The UK’s biggest landlords, Grainger, has pointed out that while the upcoming Renter’s Right Bill bill will “professionalise the rental market and raise standards”, smaller landlords will “find the new regime challenging and will therefore accelerate their exit from the market, further constraining supply”.

Sam Humphreys, head of M&A at Dwelly, said that the increased red tape expected from the Renters’ Rights Bill “will force some amateur landlords to exit the sector”.

“However… [professional landlords] are typically well accustomed to changing government regulations and will have the resilience to adapt to the new legislation.

“[Professional] landlords are best placed to continue delivering quality, well managed homes,” Humphreys said.

Supply shortage to continue

It looks likely that the rental property will, over time, see professional landlords replace amateur landlords.

But in the short-term, the exodus of small-scale landlords from the sector will only “reduce the number of properties available and forc[e] rent upwards,” Ryan Etchells, chief commercial officer at Together, said.

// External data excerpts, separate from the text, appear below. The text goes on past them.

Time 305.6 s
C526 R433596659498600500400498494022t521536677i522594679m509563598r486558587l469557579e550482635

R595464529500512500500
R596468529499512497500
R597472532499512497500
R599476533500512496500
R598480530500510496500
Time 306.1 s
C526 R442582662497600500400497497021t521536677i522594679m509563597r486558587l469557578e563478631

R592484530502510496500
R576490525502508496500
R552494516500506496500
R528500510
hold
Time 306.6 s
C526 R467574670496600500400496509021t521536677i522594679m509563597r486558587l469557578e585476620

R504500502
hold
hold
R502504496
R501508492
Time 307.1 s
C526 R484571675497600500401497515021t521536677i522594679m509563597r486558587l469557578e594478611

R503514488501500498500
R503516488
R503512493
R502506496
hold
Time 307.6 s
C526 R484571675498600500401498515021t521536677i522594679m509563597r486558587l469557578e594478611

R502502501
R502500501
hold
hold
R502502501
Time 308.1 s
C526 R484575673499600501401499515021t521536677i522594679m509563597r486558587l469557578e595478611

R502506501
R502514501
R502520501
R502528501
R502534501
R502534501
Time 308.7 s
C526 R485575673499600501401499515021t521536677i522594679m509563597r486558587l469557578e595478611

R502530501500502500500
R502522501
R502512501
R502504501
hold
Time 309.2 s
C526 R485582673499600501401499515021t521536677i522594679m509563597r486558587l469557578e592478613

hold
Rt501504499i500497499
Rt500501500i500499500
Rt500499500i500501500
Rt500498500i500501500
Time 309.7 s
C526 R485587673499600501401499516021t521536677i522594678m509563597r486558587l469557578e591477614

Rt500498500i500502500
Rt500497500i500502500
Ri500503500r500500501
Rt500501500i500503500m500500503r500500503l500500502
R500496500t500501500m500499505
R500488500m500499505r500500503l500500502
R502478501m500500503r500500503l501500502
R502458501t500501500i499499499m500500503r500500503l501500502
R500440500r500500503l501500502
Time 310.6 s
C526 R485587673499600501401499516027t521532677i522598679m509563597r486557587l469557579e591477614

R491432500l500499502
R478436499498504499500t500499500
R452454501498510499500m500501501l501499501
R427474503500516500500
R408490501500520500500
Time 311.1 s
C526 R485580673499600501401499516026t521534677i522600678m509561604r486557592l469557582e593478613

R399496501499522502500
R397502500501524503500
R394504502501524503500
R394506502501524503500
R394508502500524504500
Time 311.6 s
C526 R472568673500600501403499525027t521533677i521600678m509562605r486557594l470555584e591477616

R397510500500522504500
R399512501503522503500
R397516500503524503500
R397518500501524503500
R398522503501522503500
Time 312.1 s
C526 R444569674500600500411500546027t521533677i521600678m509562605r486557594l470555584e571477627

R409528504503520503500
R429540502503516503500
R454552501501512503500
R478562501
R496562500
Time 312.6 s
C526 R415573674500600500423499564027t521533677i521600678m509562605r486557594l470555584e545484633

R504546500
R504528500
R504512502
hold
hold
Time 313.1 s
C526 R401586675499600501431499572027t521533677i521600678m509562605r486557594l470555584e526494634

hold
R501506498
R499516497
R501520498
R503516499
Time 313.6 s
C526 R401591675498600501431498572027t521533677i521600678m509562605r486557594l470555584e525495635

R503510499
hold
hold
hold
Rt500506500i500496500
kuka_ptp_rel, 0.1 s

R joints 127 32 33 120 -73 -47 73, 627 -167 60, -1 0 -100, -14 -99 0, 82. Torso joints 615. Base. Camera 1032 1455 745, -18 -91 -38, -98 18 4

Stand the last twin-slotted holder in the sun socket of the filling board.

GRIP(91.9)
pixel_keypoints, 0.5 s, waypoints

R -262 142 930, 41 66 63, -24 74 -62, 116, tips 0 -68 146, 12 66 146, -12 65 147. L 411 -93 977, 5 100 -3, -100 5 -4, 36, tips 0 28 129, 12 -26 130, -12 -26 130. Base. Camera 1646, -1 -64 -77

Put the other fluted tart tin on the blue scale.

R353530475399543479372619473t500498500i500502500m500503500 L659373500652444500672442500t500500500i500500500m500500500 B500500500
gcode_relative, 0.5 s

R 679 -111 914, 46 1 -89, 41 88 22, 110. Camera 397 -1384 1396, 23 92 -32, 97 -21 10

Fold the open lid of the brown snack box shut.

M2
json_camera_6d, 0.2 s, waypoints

Grainger has voiced a similar view: It expects the rental crisis to “worsen in the next decade” as the private rental market in the UK “faces growing demand [and] severe supply constraints”.

The overall supply of new homes for rent has been hemmed for over a decade – rental stock levels have been static at around 5.5m since 2016.

While rental inflation has slowed from its double-digit high in 2023, there are still 12 people chasing every home for rent, according to Zoopla.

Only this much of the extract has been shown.